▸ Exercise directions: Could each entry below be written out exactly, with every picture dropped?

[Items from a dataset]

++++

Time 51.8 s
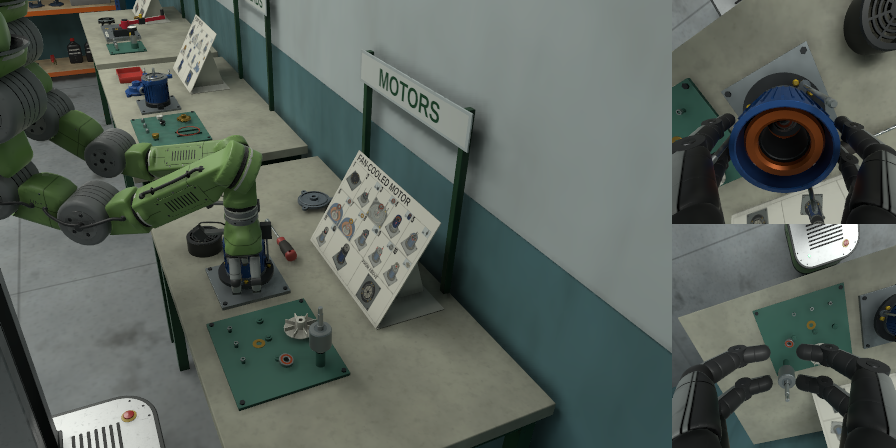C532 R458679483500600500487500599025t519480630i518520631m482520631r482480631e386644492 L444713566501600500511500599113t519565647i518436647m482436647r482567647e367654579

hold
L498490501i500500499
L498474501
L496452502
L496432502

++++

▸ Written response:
Time 51.8 s
C532 R458679483500600500487500599025t519480630i518520631m482520631r482480631e386644492 L444713566501600500511500599113t519565647i518436647m482436647r482567647e367654579

hold
L498490501i500500499
L498474501
L496452502
L496432502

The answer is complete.